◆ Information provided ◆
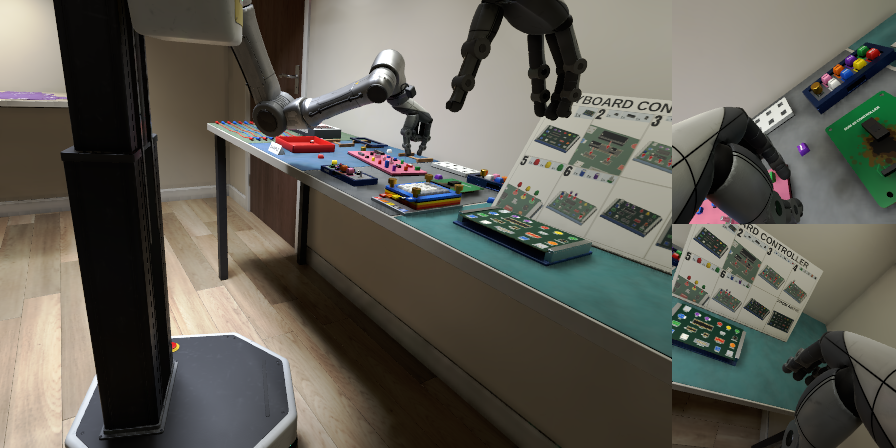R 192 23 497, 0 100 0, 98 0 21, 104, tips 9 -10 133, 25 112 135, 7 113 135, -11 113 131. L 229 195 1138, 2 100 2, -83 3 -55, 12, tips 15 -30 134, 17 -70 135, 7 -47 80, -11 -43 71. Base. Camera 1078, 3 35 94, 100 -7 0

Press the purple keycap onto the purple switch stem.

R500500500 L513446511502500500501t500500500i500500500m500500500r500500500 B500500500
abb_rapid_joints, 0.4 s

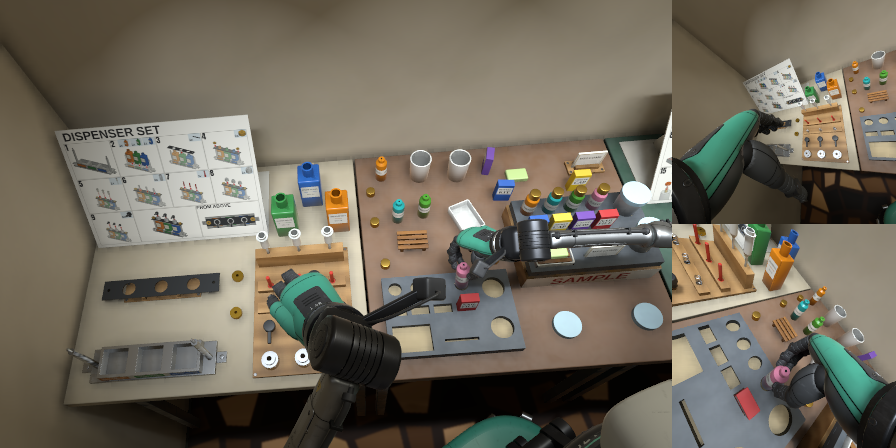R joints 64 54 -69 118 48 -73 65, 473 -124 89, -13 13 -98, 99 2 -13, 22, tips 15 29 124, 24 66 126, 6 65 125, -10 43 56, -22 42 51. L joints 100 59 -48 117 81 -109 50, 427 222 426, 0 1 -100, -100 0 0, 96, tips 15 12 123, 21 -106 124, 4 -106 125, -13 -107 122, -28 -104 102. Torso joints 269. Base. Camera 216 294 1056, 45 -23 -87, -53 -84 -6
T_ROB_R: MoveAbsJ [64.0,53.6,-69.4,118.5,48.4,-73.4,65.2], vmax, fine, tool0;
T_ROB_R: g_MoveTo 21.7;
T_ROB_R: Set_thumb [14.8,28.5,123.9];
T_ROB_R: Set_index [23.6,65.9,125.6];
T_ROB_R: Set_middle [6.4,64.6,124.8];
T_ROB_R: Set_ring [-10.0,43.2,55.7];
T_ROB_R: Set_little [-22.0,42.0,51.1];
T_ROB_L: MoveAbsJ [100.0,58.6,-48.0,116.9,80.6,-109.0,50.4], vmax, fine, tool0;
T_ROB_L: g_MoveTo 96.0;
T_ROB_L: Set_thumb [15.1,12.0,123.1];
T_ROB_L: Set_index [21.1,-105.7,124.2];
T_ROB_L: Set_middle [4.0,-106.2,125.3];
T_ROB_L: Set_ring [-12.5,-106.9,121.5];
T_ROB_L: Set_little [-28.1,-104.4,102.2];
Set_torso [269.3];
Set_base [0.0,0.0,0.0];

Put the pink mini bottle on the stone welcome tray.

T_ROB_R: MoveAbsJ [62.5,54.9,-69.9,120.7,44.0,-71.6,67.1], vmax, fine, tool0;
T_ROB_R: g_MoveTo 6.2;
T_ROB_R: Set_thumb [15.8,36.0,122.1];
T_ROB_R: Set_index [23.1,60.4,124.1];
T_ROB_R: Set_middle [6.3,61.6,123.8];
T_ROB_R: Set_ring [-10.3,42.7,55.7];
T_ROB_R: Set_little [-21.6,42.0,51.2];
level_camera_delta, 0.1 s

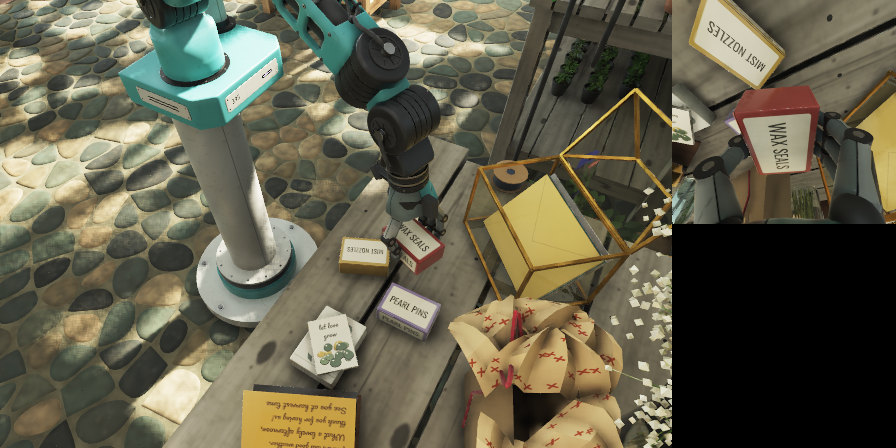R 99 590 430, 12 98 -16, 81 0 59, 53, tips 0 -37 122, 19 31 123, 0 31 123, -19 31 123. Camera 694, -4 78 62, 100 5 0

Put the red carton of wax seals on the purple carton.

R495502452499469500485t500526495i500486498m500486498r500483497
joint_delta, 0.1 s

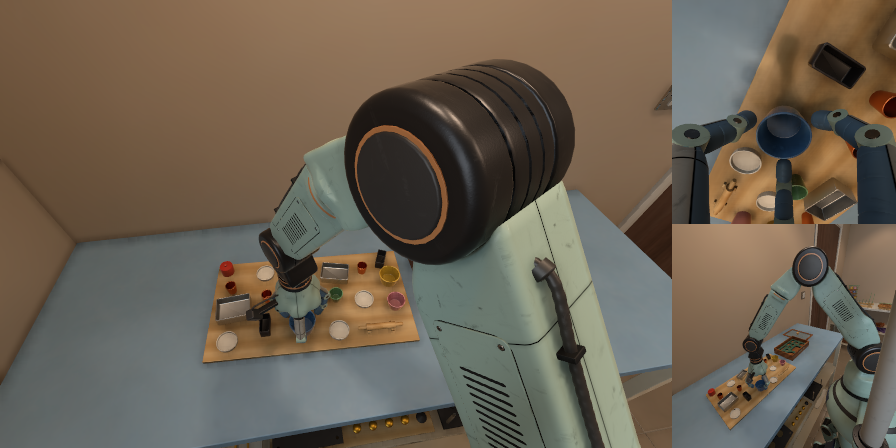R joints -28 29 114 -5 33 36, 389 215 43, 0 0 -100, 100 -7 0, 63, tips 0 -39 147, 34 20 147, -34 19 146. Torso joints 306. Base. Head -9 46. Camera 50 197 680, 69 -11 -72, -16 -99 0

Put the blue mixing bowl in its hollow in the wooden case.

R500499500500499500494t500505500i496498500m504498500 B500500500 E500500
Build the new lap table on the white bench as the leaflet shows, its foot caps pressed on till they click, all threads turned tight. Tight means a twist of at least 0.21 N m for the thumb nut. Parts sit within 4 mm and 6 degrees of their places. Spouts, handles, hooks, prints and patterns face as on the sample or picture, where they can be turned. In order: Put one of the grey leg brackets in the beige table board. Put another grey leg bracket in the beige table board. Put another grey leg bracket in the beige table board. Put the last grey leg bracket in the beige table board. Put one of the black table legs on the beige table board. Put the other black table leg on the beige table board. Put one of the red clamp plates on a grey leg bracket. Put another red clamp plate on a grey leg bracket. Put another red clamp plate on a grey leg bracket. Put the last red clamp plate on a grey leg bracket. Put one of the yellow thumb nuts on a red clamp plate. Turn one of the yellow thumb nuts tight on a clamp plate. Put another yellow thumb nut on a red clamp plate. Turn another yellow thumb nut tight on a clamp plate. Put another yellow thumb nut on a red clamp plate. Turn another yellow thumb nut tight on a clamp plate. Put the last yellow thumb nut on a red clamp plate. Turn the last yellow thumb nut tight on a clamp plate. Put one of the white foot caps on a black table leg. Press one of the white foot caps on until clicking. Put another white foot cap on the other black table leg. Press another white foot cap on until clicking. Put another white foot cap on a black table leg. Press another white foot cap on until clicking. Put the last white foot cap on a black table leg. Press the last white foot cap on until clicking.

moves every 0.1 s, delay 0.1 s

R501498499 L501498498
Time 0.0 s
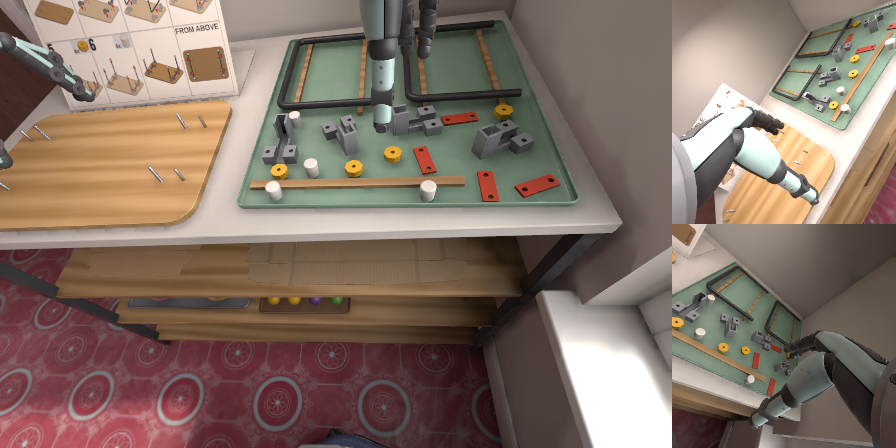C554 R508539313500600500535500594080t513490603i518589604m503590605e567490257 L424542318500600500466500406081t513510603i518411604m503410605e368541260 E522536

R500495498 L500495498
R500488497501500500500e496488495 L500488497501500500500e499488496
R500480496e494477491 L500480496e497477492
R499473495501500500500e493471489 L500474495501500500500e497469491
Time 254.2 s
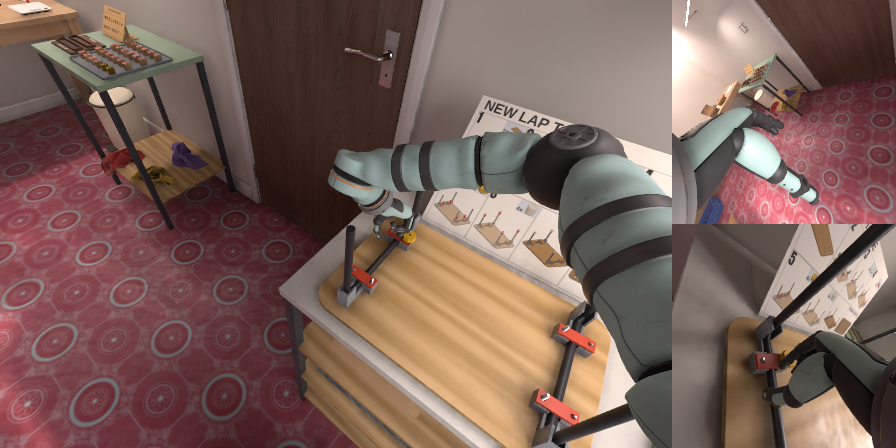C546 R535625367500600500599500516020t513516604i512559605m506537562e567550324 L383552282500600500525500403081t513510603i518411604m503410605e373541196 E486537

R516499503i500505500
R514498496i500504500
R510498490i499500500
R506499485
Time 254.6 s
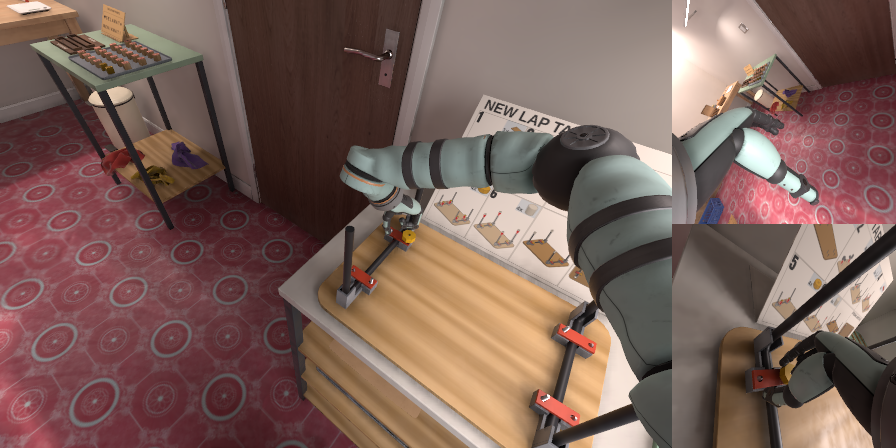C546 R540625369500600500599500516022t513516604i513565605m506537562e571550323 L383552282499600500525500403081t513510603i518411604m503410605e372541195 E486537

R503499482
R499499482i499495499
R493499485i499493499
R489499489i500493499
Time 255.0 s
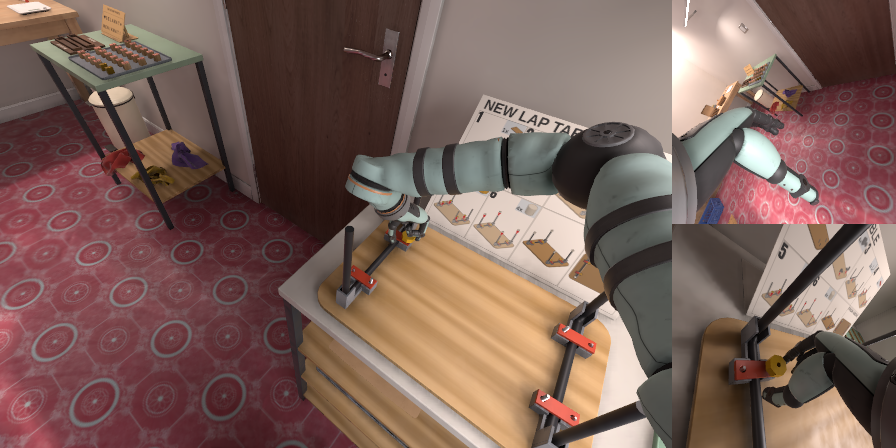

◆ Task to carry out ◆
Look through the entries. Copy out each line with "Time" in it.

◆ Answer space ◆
Time 0.0 s
Time 254.2 s
Time 254.6 s
Time 255.0 s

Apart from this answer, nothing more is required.